Kazak-Kyrgyz Border Trade Picks Up After Currency Shock

Trade at the giant Dordoy market outside Bishkek is slowly resuming to life after virtually closing down when buyers from Kazakstan stopped coming.

Kazak-Kyrgyz Border Trade Picks Up After Currency Shock

Trade at the giant Dordoy market outside Bishkek is slowly resuming to life after virtually closing down when buyers from Kazakstan stopped coming.

Friday, 20 February, 2009
The market, which serves as a wholesale purchase centre for traders from neighbouring Kazakstan, emptied when the February 4 devaluation of the Kazak tenge suddenly made it much more expensive for them to shop there.



As reporter Nurlan Abdaliev discovered, the Kazaks are now returning, although not in the kind of numbers that used to flock to Dordoy. They are adjusting to what for them are higher prices, because it is still cheaper than buying imported goods inside Kazakstan.
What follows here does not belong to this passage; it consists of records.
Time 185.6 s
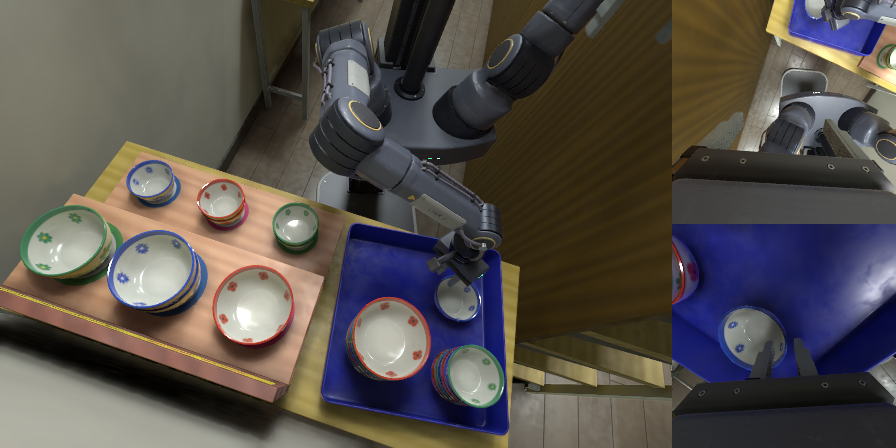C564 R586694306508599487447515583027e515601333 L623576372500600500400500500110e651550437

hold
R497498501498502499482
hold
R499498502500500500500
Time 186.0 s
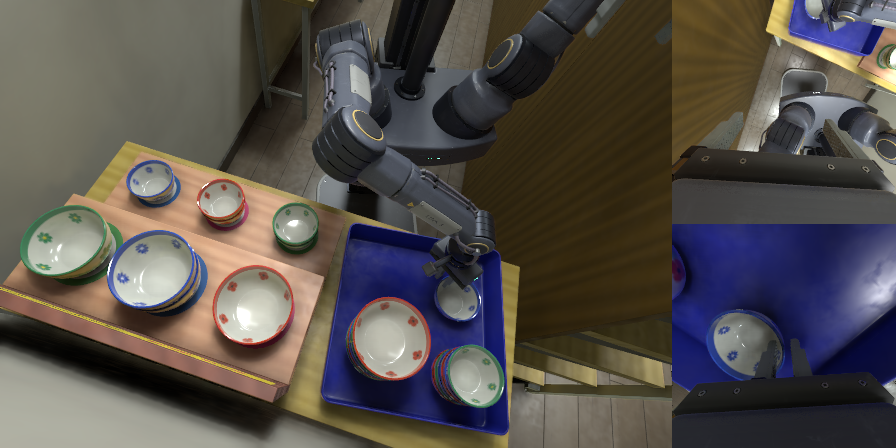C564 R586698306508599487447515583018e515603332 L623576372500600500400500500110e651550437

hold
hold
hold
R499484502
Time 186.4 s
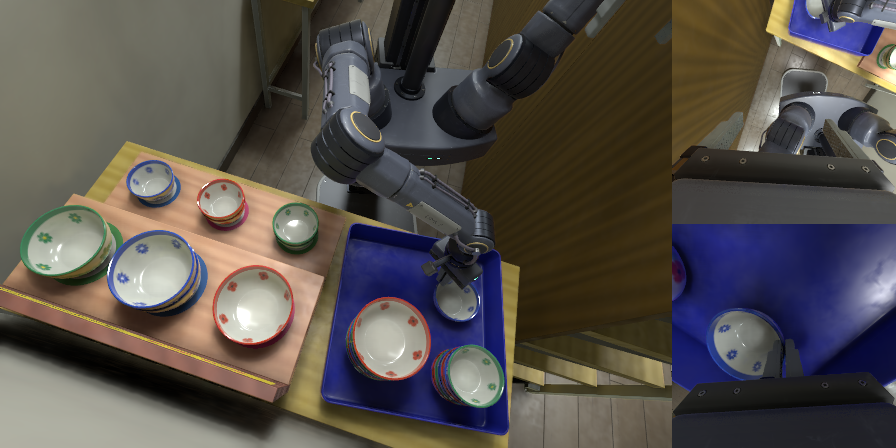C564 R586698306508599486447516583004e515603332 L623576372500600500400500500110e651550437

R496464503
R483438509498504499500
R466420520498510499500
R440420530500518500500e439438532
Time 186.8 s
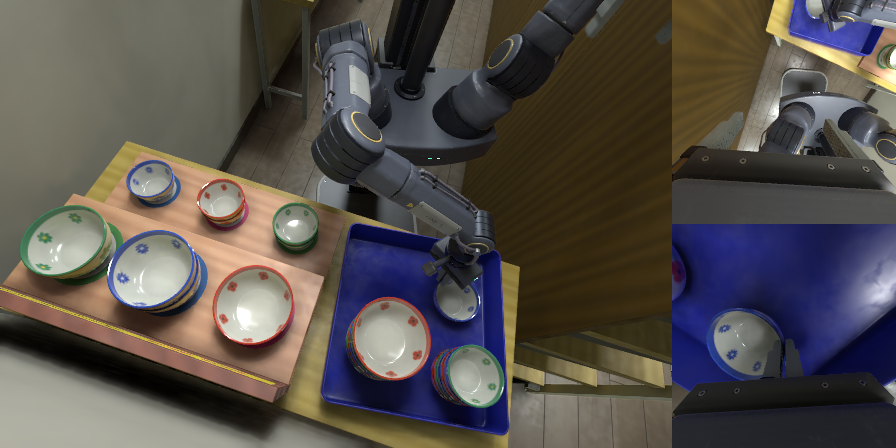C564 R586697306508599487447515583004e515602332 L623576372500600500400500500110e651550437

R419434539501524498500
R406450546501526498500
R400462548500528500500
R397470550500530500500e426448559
“We have to move on,” said Omurbek, a trader from the Kazak capital Astana. “So we’ve come and bought some stuff, at least, and we’re hoping things will get better.”



However, the market is still only a shadow of its old self, and many traders who have other options for earning a living are getting out. One clear indication of the downturn is that many of the containers the market traders use to hold their stock have “for sale” or “for rent” signs posted on them.